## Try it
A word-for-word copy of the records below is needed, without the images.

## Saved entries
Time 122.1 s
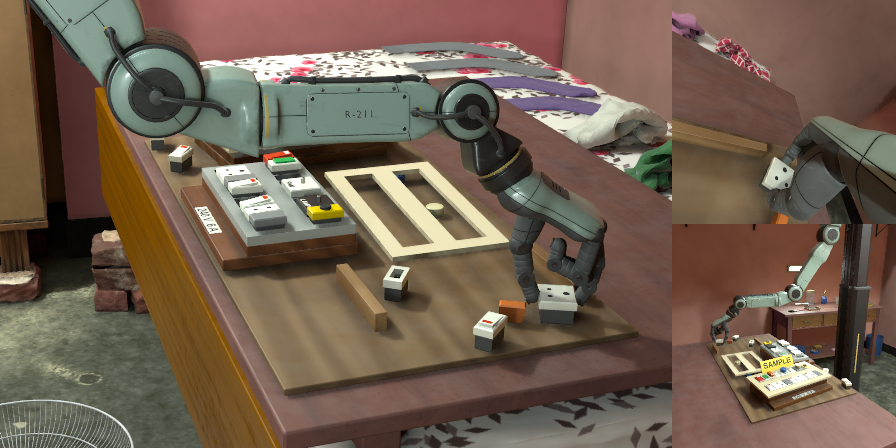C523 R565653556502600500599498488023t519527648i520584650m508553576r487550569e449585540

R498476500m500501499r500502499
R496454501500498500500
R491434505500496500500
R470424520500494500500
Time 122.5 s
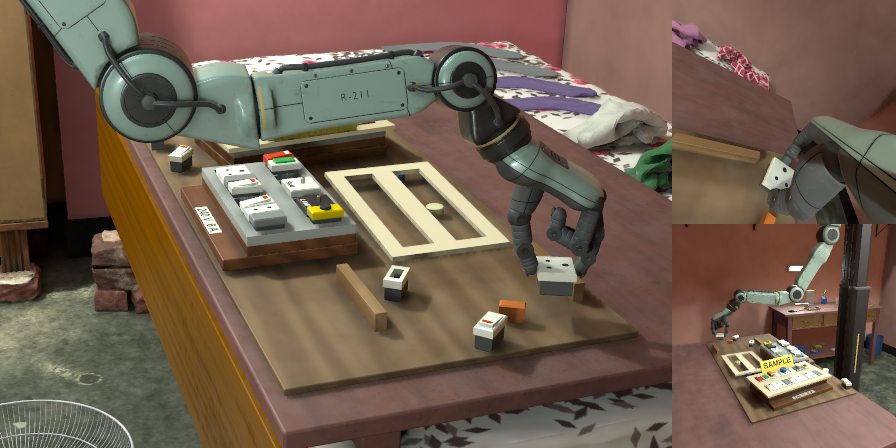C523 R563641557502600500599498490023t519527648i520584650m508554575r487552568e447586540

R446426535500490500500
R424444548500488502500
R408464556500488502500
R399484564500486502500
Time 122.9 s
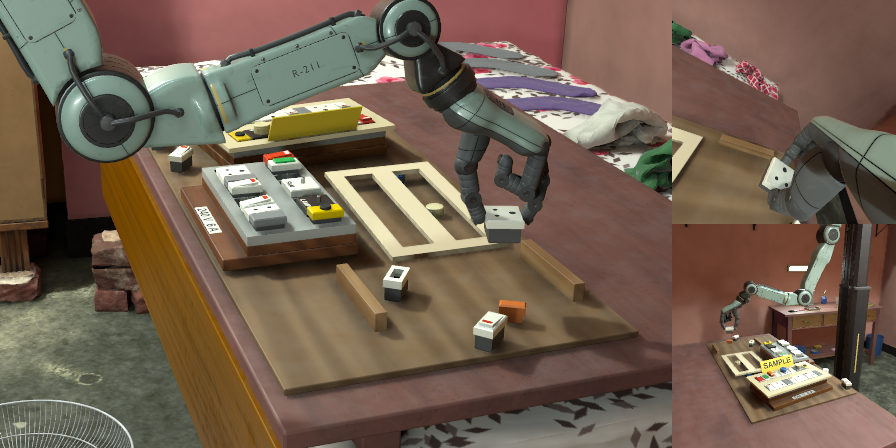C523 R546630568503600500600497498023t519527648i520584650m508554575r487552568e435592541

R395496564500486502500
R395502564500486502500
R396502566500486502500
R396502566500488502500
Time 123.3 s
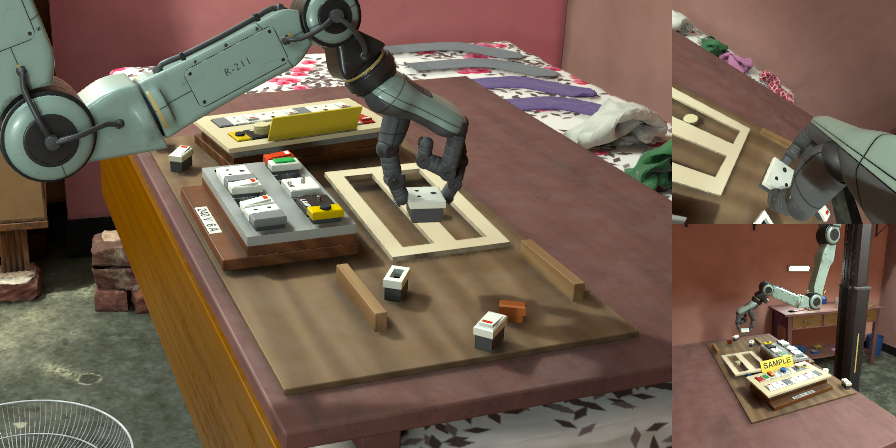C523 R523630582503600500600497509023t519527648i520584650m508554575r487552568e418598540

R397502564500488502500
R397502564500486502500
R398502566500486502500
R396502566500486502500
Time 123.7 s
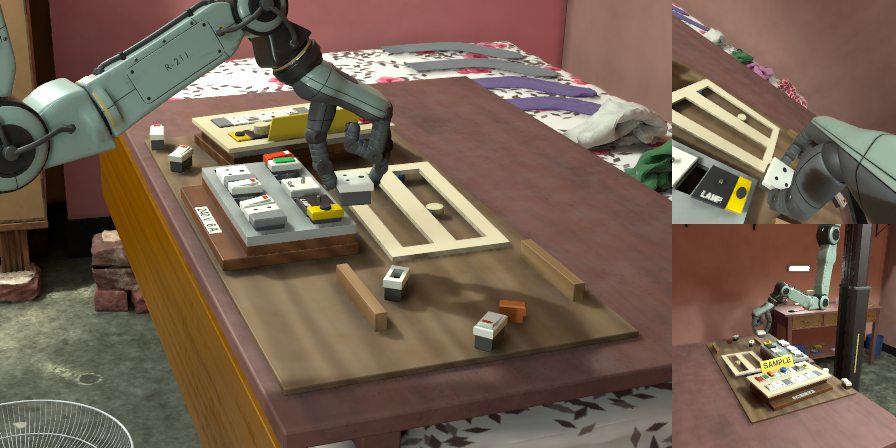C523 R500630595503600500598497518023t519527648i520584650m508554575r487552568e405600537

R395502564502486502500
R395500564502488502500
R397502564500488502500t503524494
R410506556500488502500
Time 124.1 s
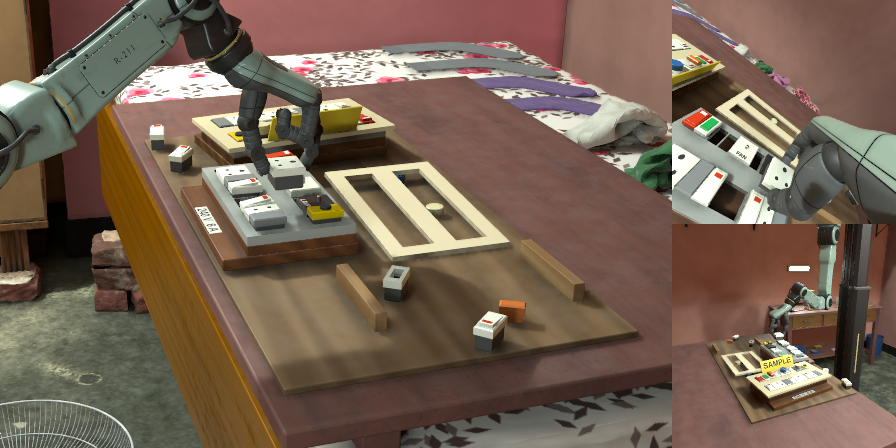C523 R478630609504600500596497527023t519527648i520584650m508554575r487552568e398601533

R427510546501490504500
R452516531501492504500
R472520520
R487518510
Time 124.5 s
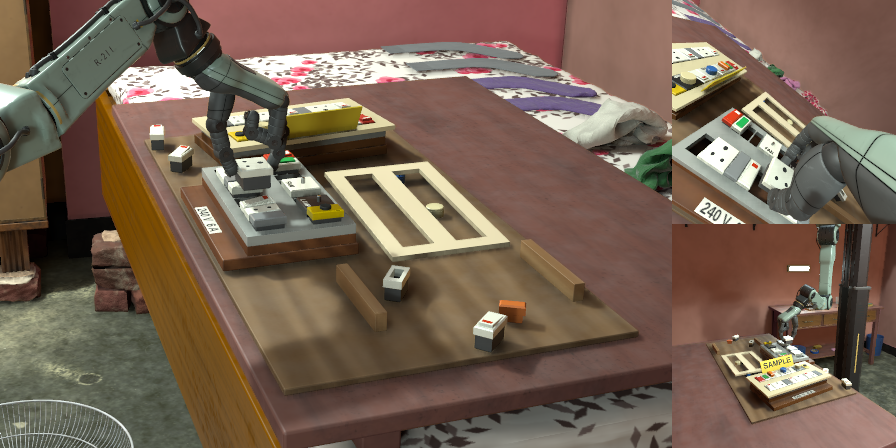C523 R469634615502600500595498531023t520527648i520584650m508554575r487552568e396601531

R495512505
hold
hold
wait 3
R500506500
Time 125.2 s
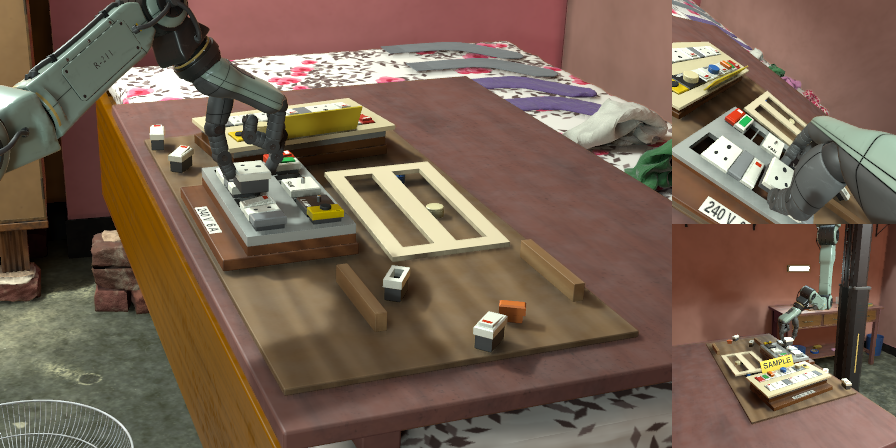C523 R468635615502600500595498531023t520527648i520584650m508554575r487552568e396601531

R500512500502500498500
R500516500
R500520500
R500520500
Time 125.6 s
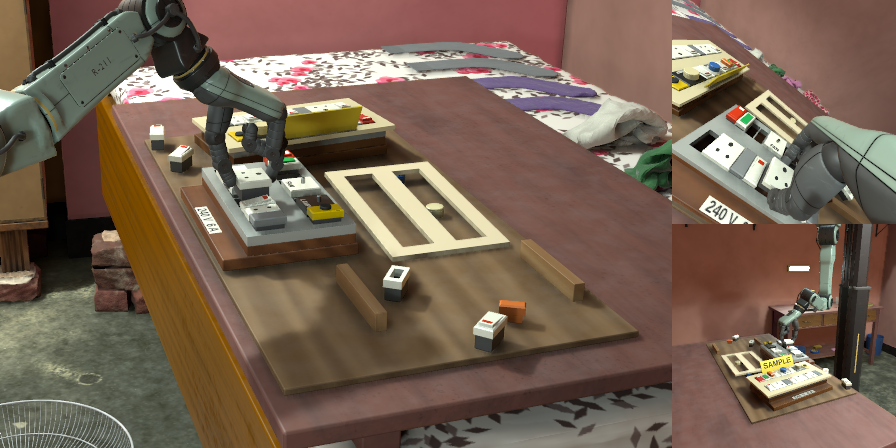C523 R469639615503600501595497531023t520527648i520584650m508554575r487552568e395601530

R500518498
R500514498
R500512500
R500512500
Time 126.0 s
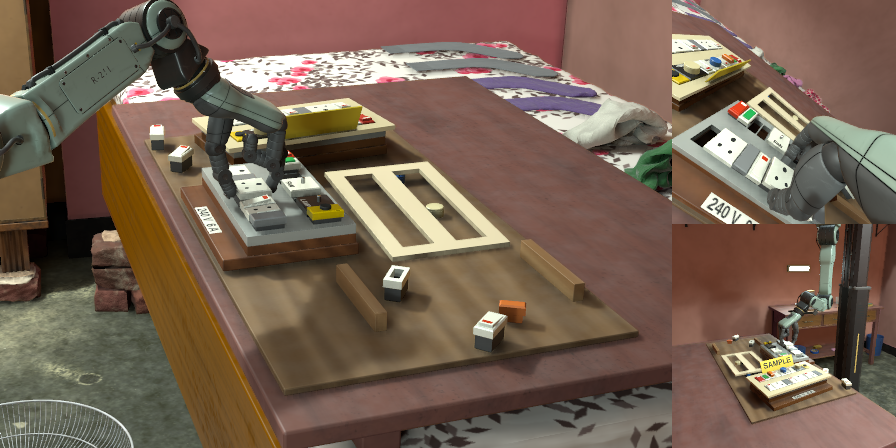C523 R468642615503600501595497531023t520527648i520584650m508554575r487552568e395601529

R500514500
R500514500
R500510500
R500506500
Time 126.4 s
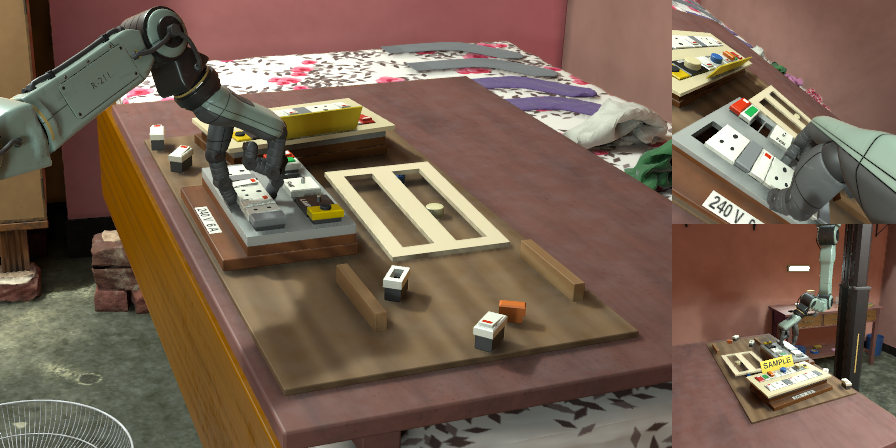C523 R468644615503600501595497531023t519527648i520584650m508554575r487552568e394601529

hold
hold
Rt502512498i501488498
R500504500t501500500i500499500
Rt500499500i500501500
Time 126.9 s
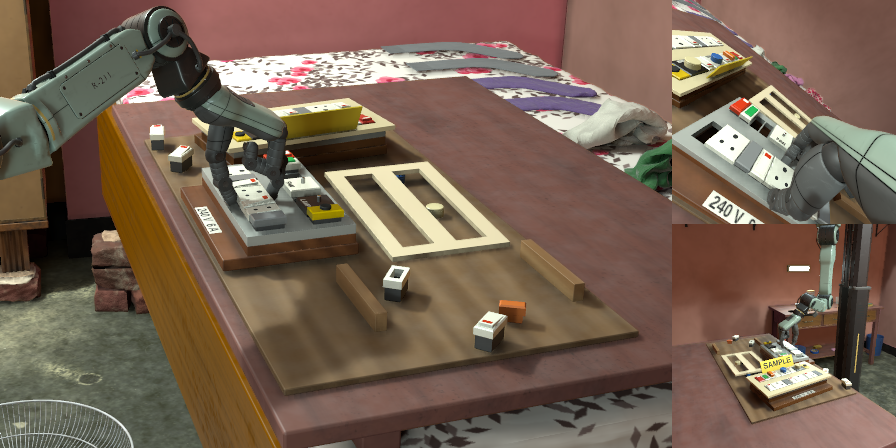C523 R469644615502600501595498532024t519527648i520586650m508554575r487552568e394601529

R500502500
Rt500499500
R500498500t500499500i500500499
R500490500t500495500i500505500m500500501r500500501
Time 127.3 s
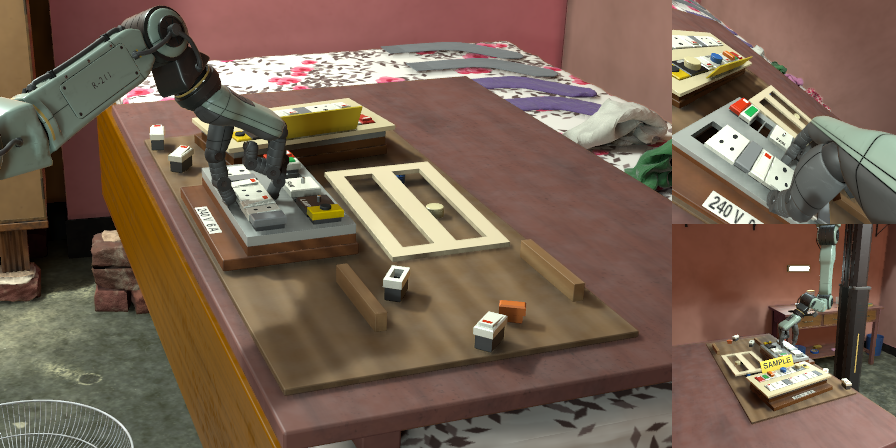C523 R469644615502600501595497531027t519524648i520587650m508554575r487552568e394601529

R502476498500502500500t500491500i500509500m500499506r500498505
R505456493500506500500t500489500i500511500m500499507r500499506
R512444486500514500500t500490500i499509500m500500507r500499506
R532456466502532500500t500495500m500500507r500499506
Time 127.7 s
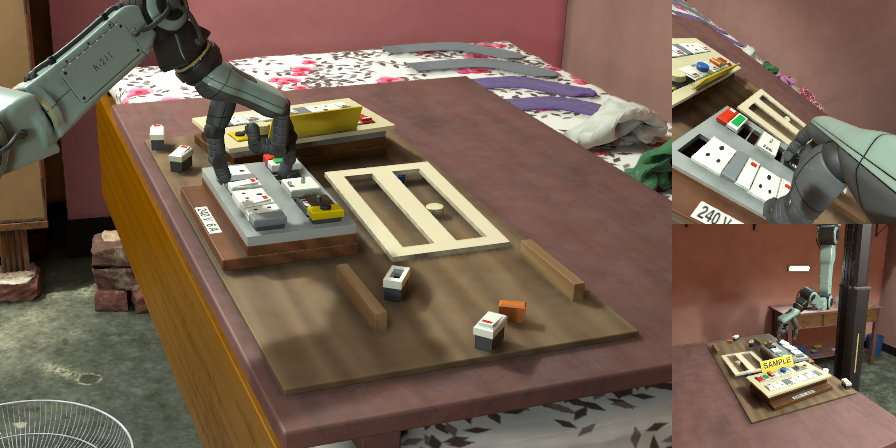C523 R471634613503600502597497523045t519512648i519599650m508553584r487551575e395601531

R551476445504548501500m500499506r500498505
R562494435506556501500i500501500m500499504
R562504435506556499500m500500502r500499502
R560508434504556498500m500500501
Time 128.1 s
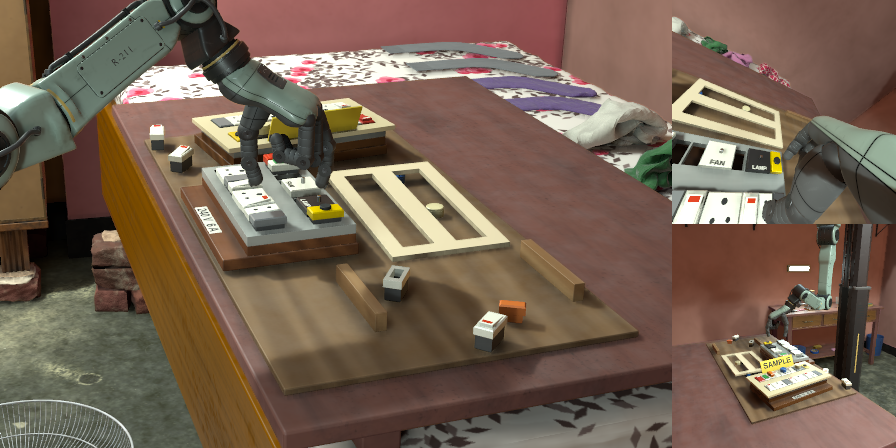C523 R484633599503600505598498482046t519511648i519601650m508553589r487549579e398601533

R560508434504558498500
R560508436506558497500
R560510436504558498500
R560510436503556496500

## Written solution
Time 122.1 s
C523 R565653556502600500599498488023t519527648i520584650m508553576r487550569e449585540

R498476500m500501499r500502499
R496454501500498500500
R491434505500496500500
R470424520500494500500
Time 122.5 s
C523 R563641557502600500599498490023t519527648i520584650m508554575r487552568e447586540

R446426535500490500500
R424444548500488502500
R408464556500488502500
R399484564500486502500
Time 122.9 s
C523 R546630568503600500600497498023t519527648i520584650m508554575r487552568e435592541

R395496564500486502500
R395502564500486502500
R396502566500486502500
R396502566500488502500
Time 123.3 s
C523 R523630582503600500600497509023t519527648i520584650m508554575r487552568e418598540

R397502564500488502500
R397502564500486502500
R398502566500486502500
R396502566500486502500
Time 123.7 s
C523 R500630595503600500598497518023t519527648i520584650m508554575r487552568e405600537

R395502564502486502500
R395500564502488502500
R397502564500488502500t503524494
R410506556500488502500
Time 124.1 s
C523 R478630609504600500596497527023t519527648i520584650m508554575r487552568e398601533

R427510546501490504500
R452516531501492504500
R472520520
R487518510
Time 124.5 s
C523 R469634615502600500595498531023t520527648i520584650m508554575r487552568e396601531

R495512505
hold
hold
wait 3
R500506500
Time 125.2 s
C523 R468635615502600500595498531023t520527648i520584650m508554575r487552568e396601531

R500512500502500498500
R500516500
R500520500
R500520500
Time 125.6 s
C523 R469639615503600501595497531023t520527648i520584650m508554575r487552568e395601530

R500518498
R500514498
R500512500
R500512500
Time 126.0 s
C523 R468642615503600501595497531023t520527648i520584650m508554575r487552568e395601529

R500514500
R500514500
R500510500
R500506500
Time 126.4 s
C523 R468644615503600501595497531023t519527648i520584650m508554575r487552568e394601529

hold
hold
Rt502512498i501488498
R500504500t501500500i500499500
Rt500499500i500501500
Time 126.9 s
C523 R469644615502600501595498532024t519527648i520586650m508554575r487552568e394601529

R500502500
Rt500499500
R500498500t500499500i500500499
R500490500t500495500i500505500m500500501r500500501
Time 127.3 s
C523 R469644615502600501595497531027t519524648i520587650m508554575r487552568e394601529

R502476498500502500500t500491500i500509500m500499506r500498505
R505456493500506500500t500489500i500511500m500499507r500499506
R512444486500514500500t500490500i499509500m500500507r500499506
R532456466502532500500t500495500m500500507r500499506
Time 127.7 s
C523 R471634613503600502597497523045t519512648i519599650m508553584r487551575e395601531

R551476445504548501500m500499506r500498505
R562494435506556501500i500501500m500499504
R562504435506556499500m500500502r500499502
R560508434504556498500m500500501
Time 128.1 s
C523 R484633599503600505598498482046t519511648i519601650m508553589r487549579e398601533

R560508434504558498500
R560508436506558497500
R560510436504558498500
R560510436503556496500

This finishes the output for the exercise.